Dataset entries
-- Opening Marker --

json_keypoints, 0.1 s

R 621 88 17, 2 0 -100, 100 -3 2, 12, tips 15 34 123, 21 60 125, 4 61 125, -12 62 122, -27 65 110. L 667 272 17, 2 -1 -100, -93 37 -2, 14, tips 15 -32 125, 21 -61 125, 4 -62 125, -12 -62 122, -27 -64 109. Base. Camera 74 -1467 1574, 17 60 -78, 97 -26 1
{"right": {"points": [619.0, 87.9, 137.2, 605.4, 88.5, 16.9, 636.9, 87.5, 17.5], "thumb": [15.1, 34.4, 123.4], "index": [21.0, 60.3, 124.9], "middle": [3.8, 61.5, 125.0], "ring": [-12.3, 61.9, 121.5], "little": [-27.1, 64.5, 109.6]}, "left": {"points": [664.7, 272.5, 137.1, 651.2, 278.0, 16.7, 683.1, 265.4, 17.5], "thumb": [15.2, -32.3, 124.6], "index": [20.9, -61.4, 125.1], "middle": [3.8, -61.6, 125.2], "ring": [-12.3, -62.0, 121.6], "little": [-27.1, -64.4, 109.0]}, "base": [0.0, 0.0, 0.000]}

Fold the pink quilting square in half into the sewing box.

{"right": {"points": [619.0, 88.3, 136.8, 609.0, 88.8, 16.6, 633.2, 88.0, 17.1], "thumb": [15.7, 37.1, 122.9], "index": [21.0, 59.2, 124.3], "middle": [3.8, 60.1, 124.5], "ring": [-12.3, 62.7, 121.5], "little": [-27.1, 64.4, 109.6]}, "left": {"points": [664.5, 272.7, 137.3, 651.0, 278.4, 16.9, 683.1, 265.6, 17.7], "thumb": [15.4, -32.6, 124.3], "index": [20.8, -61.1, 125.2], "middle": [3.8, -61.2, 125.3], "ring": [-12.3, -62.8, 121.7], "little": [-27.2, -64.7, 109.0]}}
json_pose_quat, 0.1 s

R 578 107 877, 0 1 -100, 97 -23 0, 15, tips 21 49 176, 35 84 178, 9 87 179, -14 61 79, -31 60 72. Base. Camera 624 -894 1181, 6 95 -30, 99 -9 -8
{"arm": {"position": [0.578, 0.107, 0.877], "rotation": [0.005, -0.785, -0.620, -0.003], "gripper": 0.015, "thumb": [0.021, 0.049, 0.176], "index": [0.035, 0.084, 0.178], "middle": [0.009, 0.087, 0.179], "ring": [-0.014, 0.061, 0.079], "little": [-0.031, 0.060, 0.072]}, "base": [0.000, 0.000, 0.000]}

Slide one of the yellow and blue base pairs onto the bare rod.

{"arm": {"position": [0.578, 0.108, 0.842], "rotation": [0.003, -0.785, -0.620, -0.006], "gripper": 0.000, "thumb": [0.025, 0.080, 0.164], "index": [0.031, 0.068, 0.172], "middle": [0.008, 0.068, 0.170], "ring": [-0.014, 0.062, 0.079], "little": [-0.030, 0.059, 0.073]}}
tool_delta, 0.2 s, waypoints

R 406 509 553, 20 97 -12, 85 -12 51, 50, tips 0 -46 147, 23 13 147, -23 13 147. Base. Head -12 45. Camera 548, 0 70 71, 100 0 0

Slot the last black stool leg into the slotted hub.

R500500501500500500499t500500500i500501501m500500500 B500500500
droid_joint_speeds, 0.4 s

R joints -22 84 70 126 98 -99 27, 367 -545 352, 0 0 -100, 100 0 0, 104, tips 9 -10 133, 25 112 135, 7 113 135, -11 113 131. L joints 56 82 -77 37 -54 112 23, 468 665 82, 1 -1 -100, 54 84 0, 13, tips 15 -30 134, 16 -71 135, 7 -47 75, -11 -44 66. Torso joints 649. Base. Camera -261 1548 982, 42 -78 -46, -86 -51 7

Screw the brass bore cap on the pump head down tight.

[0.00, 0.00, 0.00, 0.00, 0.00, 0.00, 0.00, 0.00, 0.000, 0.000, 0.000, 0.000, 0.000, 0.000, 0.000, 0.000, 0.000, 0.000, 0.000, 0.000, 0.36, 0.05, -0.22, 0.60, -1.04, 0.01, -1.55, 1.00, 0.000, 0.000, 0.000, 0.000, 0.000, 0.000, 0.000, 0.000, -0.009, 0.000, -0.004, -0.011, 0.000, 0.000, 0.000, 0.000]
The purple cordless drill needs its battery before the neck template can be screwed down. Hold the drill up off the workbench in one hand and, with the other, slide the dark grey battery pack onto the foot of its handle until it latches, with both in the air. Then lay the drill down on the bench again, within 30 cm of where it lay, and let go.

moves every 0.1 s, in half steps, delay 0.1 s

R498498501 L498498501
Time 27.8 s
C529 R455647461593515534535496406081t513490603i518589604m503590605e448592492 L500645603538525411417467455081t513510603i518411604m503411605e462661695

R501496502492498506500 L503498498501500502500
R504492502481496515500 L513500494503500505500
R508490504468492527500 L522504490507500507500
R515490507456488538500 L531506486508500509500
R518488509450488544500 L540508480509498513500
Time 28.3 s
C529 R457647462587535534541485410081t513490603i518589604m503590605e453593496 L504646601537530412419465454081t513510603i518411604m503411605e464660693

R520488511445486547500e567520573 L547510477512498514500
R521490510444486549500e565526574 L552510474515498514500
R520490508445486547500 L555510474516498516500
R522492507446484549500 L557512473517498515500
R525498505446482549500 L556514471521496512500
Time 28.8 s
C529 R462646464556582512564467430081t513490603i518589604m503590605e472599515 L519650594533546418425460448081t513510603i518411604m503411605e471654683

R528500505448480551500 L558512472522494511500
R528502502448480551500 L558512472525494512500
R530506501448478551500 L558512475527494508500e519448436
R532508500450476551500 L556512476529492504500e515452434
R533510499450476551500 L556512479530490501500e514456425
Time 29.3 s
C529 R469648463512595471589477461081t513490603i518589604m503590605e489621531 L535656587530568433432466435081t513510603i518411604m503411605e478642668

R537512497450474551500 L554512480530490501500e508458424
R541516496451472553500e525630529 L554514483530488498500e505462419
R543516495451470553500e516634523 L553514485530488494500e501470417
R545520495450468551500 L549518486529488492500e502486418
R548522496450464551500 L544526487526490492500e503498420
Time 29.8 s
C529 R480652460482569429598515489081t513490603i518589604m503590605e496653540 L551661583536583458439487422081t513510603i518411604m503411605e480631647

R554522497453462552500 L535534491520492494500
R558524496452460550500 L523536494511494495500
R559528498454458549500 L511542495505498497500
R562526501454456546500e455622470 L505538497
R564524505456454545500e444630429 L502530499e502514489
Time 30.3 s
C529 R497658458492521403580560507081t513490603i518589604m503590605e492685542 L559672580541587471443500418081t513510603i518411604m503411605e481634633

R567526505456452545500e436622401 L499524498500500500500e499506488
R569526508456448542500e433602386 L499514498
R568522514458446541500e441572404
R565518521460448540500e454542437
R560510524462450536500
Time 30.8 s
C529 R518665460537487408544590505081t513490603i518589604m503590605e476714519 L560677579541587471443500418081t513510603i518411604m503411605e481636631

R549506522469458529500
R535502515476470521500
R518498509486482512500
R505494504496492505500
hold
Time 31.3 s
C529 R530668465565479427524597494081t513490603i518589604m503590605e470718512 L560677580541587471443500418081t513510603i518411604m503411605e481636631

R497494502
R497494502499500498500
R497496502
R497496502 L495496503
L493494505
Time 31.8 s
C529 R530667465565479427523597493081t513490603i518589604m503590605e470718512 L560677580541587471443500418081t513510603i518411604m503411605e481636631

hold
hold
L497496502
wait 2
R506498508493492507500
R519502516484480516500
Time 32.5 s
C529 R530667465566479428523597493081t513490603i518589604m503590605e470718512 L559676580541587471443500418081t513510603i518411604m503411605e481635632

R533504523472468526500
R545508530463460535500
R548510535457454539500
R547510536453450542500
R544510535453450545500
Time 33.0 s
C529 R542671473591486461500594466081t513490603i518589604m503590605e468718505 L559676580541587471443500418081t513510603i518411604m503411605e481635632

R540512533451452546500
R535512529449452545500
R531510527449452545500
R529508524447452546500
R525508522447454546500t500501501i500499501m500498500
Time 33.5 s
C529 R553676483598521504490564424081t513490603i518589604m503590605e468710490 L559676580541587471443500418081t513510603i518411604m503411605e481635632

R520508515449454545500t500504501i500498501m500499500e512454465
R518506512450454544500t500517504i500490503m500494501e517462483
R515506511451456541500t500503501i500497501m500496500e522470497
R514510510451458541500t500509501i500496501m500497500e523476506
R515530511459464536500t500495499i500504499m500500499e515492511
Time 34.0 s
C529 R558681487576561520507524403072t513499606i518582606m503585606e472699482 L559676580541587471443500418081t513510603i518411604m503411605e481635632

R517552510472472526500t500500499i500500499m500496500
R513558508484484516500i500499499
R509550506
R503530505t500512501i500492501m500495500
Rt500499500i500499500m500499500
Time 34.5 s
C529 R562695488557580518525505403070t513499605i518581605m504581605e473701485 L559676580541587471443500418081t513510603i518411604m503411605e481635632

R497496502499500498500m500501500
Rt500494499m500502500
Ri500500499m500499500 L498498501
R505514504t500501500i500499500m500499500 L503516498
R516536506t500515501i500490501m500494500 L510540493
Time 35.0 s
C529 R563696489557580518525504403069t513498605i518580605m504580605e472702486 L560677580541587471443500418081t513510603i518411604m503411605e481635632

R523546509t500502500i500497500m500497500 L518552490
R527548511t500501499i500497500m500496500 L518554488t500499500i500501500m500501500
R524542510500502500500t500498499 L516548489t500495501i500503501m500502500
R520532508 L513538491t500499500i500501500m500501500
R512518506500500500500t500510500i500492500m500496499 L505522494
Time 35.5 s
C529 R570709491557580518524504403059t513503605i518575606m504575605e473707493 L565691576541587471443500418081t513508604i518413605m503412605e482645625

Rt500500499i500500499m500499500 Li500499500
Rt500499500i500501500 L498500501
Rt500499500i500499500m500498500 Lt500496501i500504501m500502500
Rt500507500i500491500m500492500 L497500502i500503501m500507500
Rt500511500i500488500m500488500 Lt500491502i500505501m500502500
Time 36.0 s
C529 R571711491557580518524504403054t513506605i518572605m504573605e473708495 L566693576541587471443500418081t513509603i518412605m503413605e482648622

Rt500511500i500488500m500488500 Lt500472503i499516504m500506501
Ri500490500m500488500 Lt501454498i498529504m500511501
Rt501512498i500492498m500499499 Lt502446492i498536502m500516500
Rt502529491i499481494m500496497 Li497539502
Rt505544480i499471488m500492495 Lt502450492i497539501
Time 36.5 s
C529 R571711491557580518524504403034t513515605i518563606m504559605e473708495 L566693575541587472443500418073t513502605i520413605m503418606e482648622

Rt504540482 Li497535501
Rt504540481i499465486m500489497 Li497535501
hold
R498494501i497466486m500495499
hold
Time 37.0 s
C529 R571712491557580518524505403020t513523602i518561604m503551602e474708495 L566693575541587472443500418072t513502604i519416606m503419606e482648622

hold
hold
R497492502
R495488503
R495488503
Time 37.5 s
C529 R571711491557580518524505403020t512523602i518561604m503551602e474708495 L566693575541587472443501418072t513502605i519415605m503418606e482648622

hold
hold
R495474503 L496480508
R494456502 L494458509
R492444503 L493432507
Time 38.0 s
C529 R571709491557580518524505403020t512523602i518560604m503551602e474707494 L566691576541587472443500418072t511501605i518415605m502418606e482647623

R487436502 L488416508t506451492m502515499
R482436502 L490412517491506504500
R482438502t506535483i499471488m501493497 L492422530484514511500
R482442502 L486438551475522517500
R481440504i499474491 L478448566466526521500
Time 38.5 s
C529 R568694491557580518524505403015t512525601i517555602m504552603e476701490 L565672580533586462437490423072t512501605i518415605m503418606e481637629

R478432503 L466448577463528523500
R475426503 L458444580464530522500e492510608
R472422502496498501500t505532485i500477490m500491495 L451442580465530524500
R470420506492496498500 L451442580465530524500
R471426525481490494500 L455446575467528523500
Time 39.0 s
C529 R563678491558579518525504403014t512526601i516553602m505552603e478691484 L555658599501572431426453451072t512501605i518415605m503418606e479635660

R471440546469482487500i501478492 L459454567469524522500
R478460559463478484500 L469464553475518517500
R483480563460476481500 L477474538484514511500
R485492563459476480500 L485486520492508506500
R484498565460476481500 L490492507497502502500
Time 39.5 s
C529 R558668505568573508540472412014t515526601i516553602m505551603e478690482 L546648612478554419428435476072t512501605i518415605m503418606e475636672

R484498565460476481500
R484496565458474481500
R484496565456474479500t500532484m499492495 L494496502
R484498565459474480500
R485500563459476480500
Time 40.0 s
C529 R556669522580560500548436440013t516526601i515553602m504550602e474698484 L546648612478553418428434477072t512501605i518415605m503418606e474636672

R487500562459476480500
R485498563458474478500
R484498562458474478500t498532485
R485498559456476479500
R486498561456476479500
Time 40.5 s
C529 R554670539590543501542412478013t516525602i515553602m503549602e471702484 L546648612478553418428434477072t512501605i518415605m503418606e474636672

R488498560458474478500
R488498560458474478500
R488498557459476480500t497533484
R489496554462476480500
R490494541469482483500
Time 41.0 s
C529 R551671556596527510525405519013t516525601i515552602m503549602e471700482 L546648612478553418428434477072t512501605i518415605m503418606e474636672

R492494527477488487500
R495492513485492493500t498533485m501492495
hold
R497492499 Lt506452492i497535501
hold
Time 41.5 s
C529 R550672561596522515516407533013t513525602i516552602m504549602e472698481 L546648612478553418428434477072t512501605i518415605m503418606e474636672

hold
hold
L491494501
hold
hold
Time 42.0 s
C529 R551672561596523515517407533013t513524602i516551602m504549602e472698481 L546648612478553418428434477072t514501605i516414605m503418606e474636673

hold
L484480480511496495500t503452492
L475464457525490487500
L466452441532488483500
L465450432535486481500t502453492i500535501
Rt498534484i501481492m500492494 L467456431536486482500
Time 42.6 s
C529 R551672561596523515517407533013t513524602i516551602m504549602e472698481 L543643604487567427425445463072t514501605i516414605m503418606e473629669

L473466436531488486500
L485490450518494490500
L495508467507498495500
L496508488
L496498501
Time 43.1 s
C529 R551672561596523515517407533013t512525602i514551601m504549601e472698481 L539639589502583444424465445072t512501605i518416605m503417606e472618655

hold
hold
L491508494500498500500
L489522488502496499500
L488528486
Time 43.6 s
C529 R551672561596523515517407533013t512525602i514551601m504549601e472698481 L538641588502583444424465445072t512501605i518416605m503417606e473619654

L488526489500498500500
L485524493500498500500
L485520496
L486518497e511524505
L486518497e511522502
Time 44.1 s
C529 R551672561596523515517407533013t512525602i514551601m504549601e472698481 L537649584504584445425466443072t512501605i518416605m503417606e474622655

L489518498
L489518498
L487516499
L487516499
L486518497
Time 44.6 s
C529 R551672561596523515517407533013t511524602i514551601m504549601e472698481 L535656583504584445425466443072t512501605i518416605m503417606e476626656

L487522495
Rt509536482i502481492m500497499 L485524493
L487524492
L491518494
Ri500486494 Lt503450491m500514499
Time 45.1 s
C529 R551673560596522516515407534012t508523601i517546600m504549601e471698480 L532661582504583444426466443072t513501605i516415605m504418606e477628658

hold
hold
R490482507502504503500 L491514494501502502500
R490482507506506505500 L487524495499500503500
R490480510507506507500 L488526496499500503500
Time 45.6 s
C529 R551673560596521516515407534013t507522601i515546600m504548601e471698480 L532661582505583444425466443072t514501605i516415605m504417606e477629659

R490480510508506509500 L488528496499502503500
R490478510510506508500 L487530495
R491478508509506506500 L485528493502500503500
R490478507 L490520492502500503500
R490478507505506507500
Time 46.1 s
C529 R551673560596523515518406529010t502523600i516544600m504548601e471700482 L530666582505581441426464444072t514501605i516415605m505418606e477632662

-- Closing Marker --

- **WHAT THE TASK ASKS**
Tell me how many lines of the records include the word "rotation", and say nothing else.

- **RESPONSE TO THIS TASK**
2